As housing options become slim, the Columbia area is seeing a huge spike in rental prices. University of South Carolina students are doing everything they can to stay afloat. (Photos by Dylan Knichel)
Rent is on the rise nationwide, and Columbia is no exception. Many people in Richland County, especially students, are scraping by.
Inflation can be the blame – it typically is – and in this case it plays a part. With inflation being the highest it has been in decades, the cost of living nationally has skyrocketed.
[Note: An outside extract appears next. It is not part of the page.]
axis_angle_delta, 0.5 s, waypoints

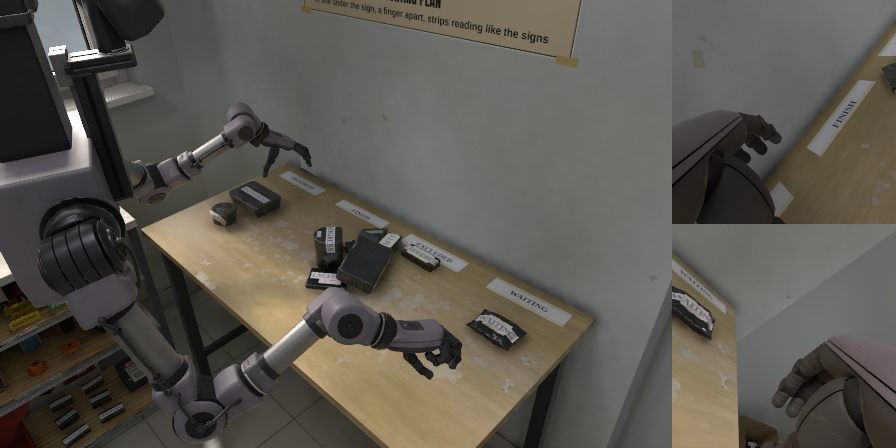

But Columbia, South Carolina, has seen an increase in rent almost double the national average at more than 10% since 2022, compared to only 5% on the national scale, according to RentHub, an online real estate analytics platform. This is especially true within student housing, said Laura Twitty, co-owner of the Shandon Group rental company. And she think she knows why.
There’s just no space, Twitty said. Most off-campus student housing is completely full by the start of each semester.
“There’s a housing shortage,” she said. “There’s never an unrented student property. And so the competition’s higher.”
The housing shortage is not the only problem creating this financial burden for renters, which is typically expected in college towns like Columbia, Clemson and Tuscaloosa, Twitty said.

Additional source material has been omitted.